Data sometimes generates poor or undesired prediction results, and syndication based on such predictive score does not contribute to your business success. Treasure Data provides auxiliary information about the latest result of predictive scoring to help you to refine your predictive scoring:
How to interpret the accuracy of prediction
When you click Run on the Predictive Scoring view, an evaluation runs in parallel to estimate the accuracy of prediction. The evaluation completes the following steps:
- Splits customers in population into 80% training and 20% testing samples.
- Builds a predictive model by using only the 80% train set.
- Computes a predictive score for customers in the 20% test set.
- Puts an estimated “converted or not” label to each of the 20% customers based on the predictive score; that is, if predictive score is greater than 50, a customer is identified as “convert in near future” (becomes a positive sample).
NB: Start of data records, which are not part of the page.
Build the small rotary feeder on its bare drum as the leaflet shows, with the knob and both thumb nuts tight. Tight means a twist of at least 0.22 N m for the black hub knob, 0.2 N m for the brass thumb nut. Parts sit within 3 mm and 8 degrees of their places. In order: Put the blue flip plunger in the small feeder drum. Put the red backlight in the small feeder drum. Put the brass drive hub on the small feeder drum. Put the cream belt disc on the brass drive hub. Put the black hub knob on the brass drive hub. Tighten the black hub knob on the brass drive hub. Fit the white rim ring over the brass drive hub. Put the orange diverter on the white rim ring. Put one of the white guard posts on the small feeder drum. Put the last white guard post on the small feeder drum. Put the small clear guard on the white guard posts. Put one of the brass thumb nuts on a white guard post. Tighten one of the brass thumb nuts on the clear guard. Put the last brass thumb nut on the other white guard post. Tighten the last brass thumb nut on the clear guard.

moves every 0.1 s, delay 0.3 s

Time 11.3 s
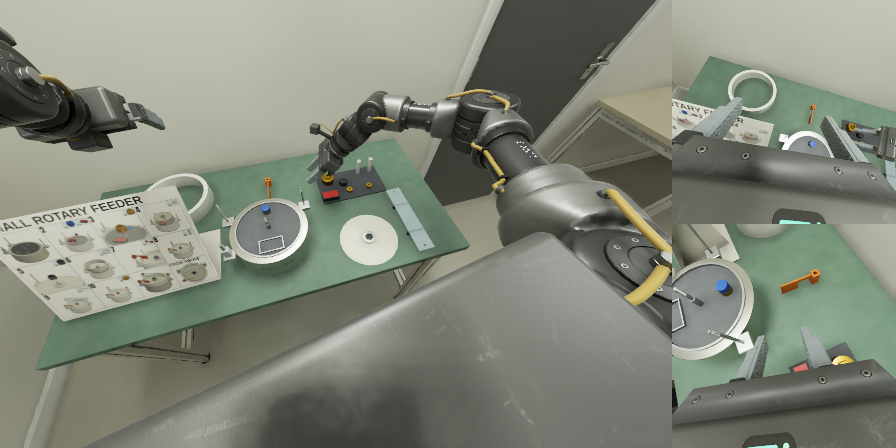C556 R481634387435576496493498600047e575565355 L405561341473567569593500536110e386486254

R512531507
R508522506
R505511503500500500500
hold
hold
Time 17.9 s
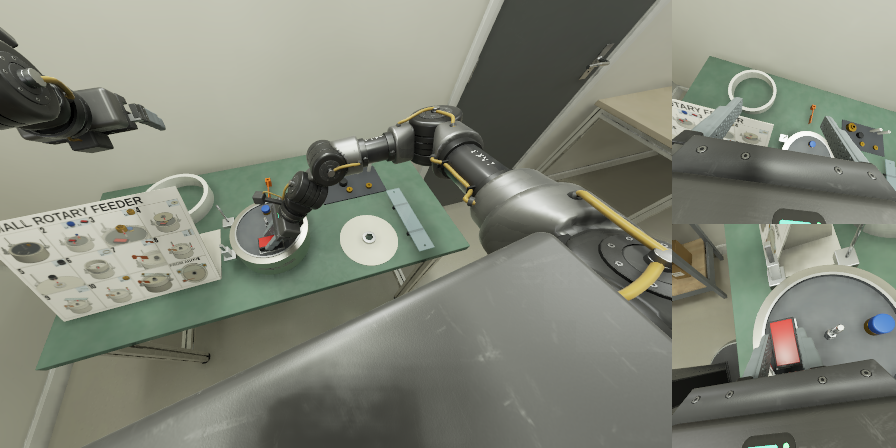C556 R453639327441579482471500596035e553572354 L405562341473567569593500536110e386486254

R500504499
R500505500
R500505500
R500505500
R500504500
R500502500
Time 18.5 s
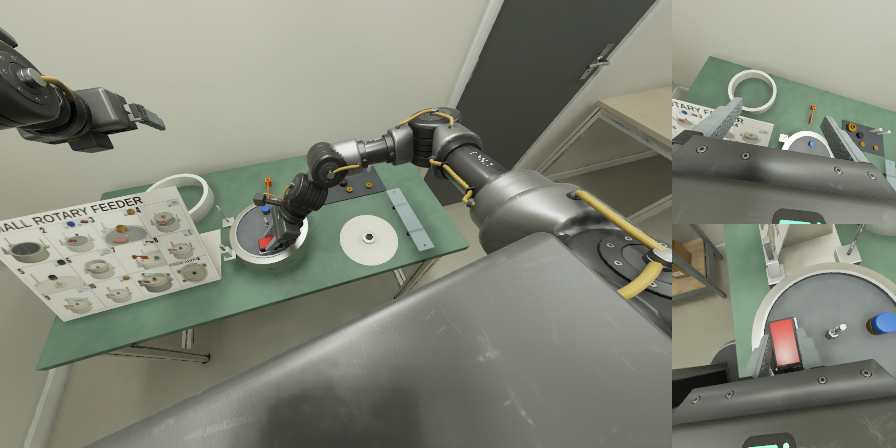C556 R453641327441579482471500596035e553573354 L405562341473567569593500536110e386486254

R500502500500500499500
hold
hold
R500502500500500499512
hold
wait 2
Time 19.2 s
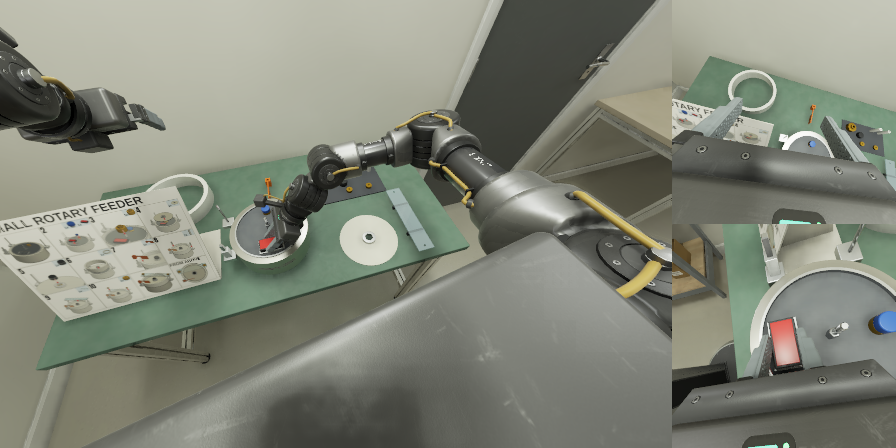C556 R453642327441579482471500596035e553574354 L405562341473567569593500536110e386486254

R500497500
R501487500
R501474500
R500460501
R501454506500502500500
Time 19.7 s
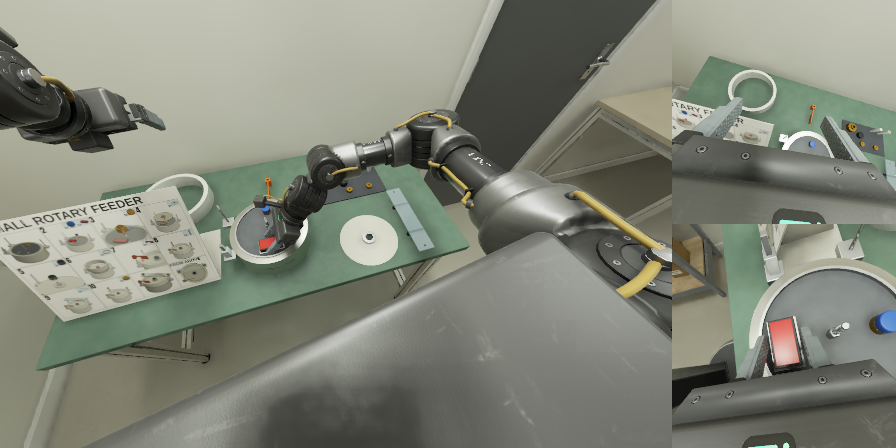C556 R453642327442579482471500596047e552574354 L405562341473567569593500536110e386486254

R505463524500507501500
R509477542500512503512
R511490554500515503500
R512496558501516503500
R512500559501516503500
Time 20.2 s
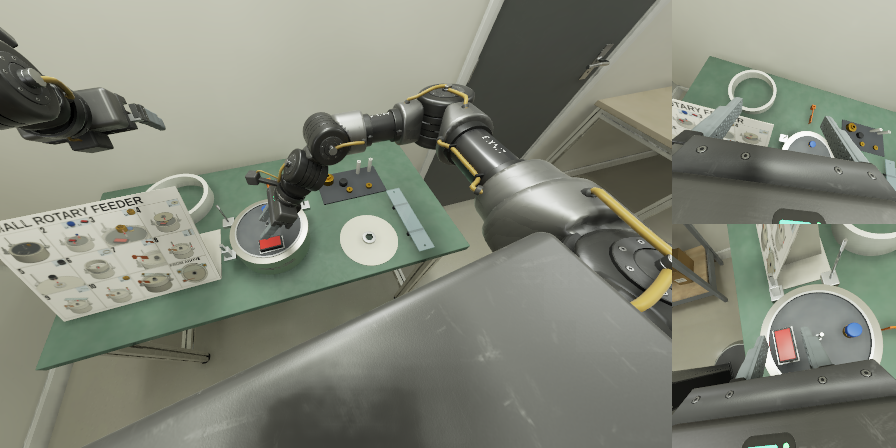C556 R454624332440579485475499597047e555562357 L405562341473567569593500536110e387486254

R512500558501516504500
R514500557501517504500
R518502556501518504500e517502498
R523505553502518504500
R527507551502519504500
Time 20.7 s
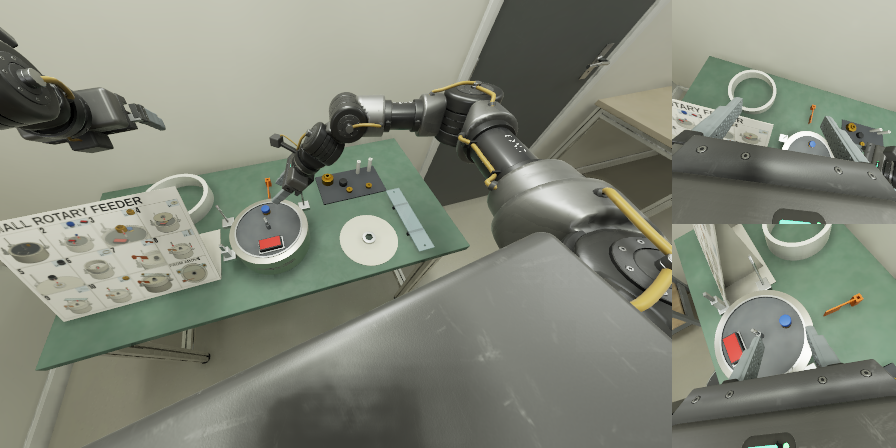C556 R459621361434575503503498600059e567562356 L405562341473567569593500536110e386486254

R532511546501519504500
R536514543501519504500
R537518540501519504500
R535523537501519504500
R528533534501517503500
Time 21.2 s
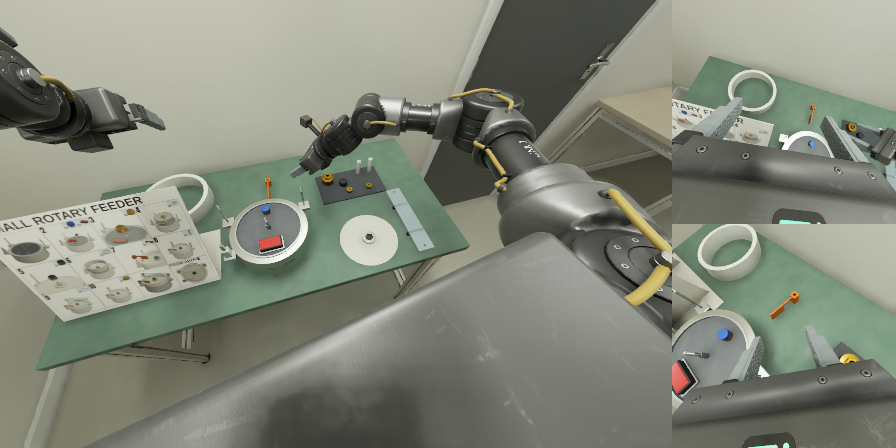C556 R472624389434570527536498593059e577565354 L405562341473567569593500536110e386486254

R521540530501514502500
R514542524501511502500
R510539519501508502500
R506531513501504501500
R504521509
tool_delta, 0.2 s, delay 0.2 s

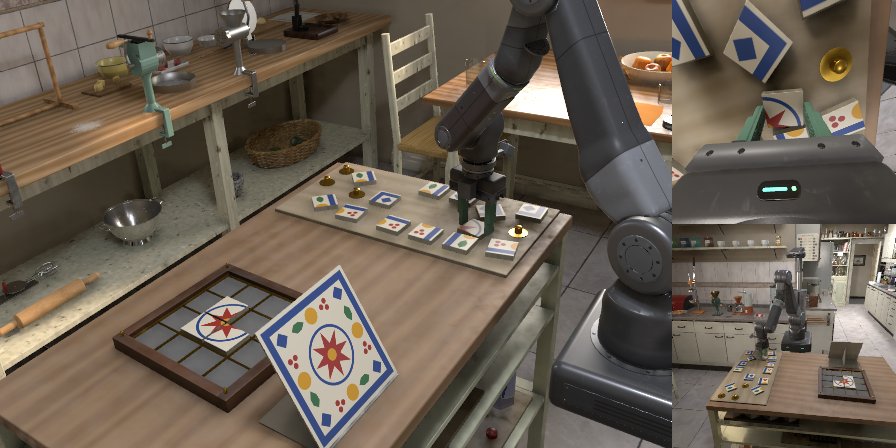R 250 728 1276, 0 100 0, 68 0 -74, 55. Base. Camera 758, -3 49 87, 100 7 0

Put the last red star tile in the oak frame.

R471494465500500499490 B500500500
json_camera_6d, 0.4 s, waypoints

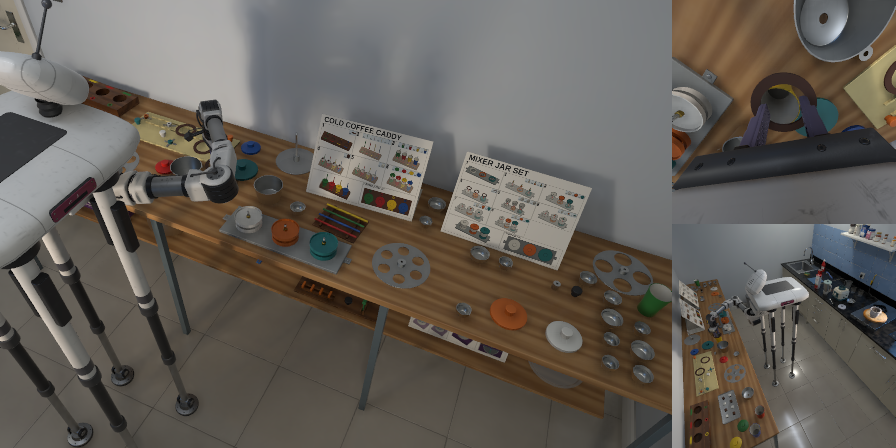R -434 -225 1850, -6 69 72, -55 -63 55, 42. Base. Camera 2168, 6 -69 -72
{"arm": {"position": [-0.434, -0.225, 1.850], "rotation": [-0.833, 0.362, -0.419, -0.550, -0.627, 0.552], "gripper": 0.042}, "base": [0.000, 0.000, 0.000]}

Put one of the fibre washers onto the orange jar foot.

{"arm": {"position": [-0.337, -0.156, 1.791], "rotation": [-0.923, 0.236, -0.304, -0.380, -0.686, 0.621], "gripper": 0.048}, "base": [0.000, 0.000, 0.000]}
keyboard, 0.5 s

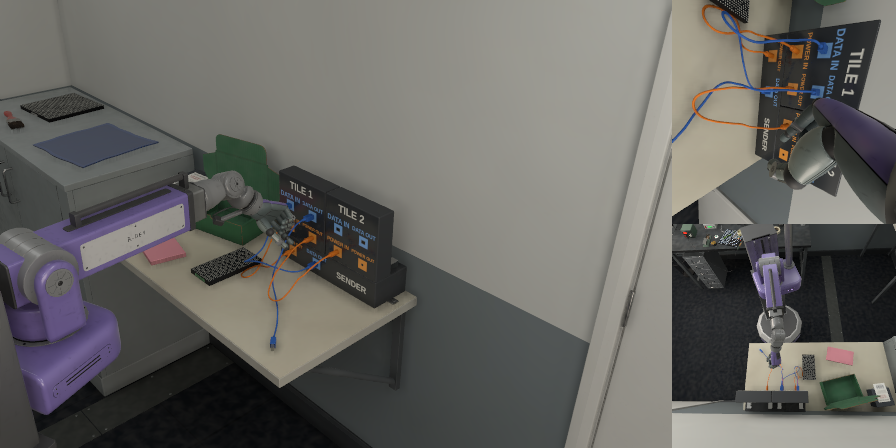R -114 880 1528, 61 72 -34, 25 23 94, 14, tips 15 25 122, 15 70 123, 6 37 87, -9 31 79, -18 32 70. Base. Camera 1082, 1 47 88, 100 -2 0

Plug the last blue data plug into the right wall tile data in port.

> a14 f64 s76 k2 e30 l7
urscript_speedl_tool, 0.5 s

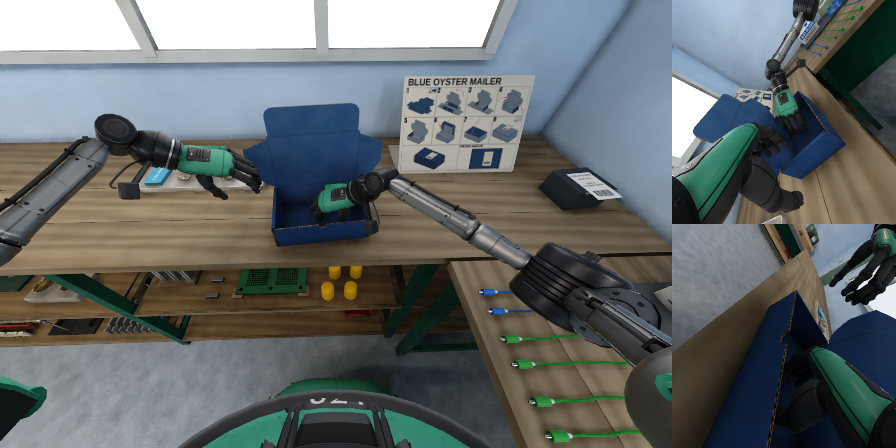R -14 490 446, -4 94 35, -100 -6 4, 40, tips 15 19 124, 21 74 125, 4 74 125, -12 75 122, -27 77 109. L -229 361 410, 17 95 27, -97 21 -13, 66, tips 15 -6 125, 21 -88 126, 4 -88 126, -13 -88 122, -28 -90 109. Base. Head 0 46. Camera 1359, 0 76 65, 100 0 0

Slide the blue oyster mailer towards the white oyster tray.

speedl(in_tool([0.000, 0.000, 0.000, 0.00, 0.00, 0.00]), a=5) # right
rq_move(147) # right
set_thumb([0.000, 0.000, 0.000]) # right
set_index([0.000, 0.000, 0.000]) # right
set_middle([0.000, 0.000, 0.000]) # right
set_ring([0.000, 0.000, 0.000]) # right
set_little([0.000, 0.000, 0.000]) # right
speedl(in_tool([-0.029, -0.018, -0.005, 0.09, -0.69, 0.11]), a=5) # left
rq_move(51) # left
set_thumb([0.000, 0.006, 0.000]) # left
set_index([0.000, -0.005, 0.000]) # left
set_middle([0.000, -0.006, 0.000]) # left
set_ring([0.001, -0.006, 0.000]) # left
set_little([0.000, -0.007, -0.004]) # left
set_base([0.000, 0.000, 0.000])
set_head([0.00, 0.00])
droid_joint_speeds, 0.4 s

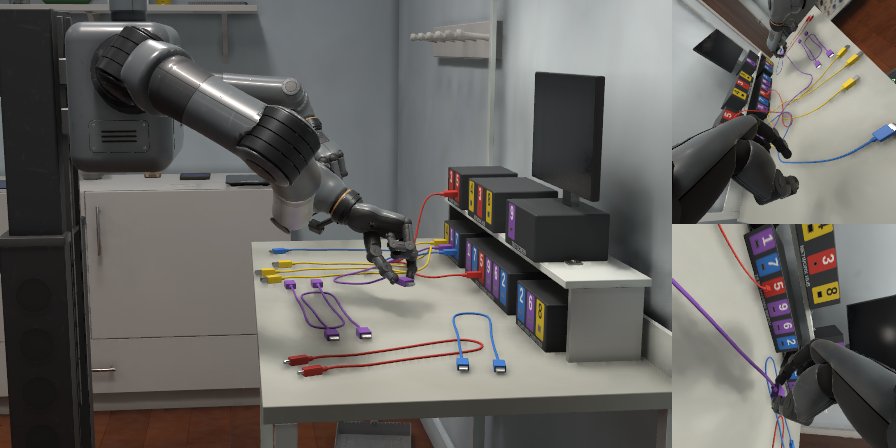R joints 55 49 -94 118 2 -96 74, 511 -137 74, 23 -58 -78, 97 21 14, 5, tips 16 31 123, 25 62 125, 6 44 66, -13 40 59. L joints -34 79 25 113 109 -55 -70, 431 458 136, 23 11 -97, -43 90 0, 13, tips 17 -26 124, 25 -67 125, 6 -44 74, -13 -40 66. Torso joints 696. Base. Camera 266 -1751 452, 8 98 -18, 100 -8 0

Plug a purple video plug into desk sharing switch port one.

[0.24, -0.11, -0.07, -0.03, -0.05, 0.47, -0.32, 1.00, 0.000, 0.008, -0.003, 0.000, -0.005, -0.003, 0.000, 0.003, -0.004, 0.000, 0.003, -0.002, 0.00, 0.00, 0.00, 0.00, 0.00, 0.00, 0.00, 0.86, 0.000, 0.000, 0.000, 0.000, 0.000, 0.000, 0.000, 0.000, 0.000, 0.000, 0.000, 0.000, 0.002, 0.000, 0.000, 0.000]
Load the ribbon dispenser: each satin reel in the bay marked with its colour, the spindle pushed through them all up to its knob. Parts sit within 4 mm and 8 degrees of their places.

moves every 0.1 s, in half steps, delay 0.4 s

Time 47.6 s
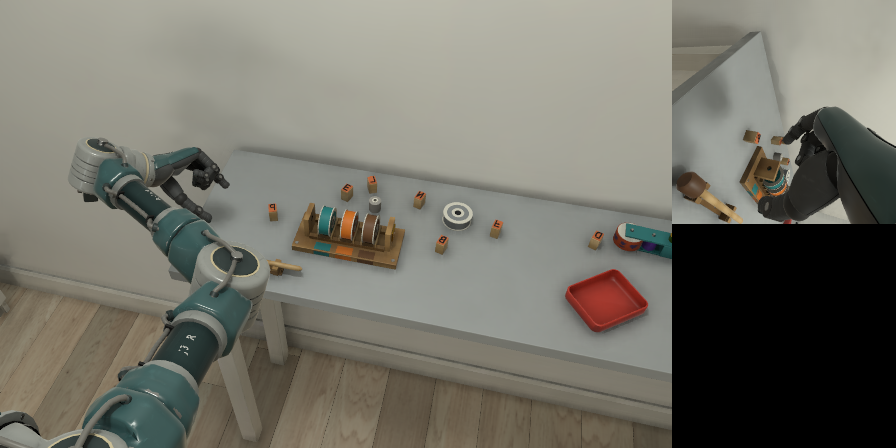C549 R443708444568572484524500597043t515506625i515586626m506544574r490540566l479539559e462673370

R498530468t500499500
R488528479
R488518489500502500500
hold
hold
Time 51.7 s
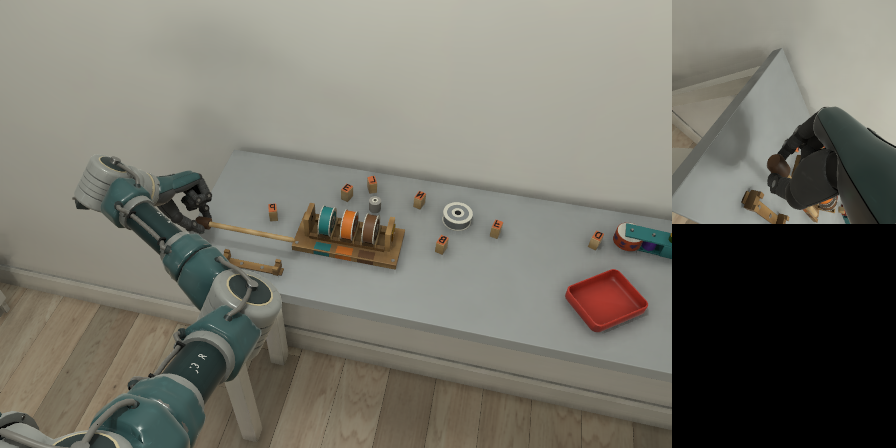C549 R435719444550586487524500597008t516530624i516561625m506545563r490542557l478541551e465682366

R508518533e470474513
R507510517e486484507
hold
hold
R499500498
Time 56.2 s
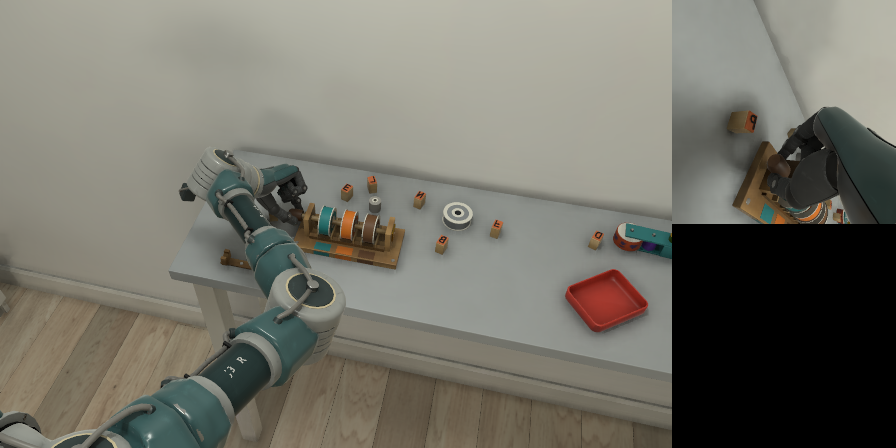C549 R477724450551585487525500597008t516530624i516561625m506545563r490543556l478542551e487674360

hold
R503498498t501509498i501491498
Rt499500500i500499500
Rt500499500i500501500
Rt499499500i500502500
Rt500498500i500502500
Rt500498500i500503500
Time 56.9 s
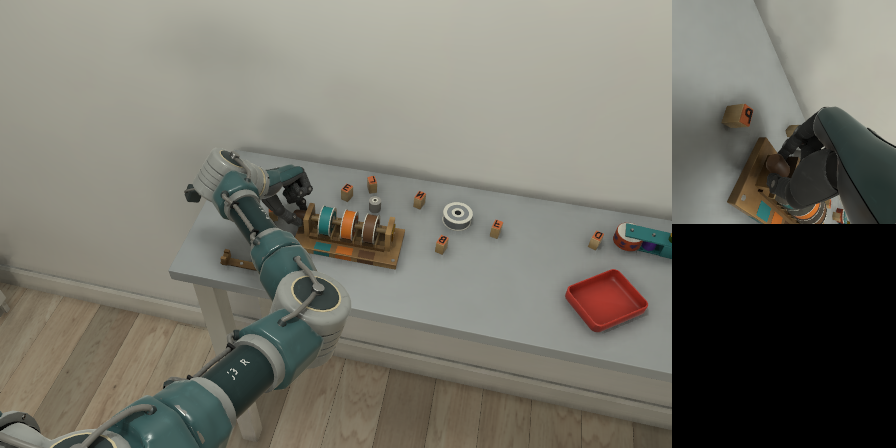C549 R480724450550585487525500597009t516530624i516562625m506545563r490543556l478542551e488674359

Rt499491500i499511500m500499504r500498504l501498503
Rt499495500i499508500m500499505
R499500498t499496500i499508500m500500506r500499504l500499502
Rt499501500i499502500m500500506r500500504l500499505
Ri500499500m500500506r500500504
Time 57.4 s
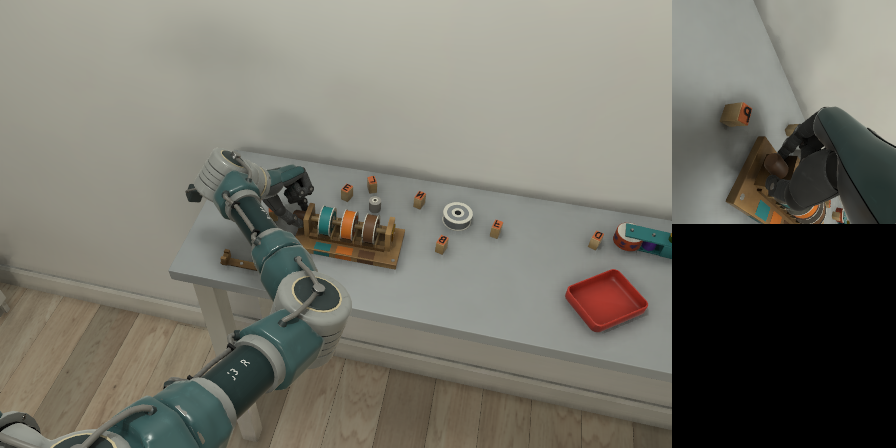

As a consequence, each test customer has a both predictive score and estimated label. And, because positive samples is known, the truth label for the test customer is obvious. We can compute the accuracy of prediction by comparing the truth label to the predictive score/estimated label:
In the following image, the metrics Accuracy and AUC, as shown in the dashboard view, are respectively derived from estimated label and predictive score for the 20% test customers:
Accuracy is the percentage of the “correct” estimated label computed over pairs of truth label and estimated label:
(in positive samples)
(predictive score > 50)
Because a rounded or truncated estimated label is less informative than a raw predictive score, Accuracy is not so reliable as a metric. Therefore, we recommend that you also consider the AUC (shorthand for Area Under the ROC Curve) which is a metric computed from raw predictive score.
The metric returns a float value (larger is better) in [0.0, 1.0] range, and higher (lower) predictive score for truth label = 1 (0) customer increases AUC value, and vice versa. Basically, you can interpret the value of AUC as follows:
- If AUC is less than 0.7 (in other words, poor), you should refine predictive model to improve the accuracy of prediction.
- If AUC is greater than 0.9 (in other words, exceptionally good), consider the possibility of data leakage.
- Otherwise, your predictive scoring reasonably works.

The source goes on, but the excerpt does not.